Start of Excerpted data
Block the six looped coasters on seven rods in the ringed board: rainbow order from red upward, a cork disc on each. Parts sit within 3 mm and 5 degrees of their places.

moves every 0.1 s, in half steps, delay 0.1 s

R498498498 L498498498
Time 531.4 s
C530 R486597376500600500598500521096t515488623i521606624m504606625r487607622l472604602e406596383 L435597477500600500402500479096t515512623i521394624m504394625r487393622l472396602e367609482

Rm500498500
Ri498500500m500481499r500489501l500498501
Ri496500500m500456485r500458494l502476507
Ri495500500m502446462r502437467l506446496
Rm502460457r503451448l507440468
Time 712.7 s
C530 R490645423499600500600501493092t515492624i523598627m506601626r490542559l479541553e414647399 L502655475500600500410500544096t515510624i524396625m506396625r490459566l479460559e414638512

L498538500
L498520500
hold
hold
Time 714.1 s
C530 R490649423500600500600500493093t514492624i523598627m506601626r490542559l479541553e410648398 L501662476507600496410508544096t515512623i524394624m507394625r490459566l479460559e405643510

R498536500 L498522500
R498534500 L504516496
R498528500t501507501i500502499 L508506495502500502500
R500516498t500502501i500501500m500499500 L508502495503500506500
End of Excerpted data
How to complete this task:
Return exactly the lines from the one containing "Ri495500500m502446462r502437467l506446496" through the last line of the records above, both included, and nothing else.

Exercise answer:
Ri495500500m502446462r502437467l506446496
Rm502460457r503451448l507440468
Time 712.7 s
C530 R490645423499600500600501493092t515492624i523598627m506601626r490542559l479541553e414647399 L502655475500600500410500544096t515510624i524396625m506396625r490459566l479460559e414638512

L498538500
L498520500
hold
hold
Time 714.1 s
C530 R490649423500600500600500493093t514492624i523598627m506601626r490542559l479541553e410648398 L501662476507600496410508544096t515512623i524394624m507394625r490459566l479460559e405643510

R498536500 L498522500
R498534500 L504516496
R498528500t501507501i500502499 L508506495502500502500
R500516498t500502501i500501500m500499500 L508502495503500506500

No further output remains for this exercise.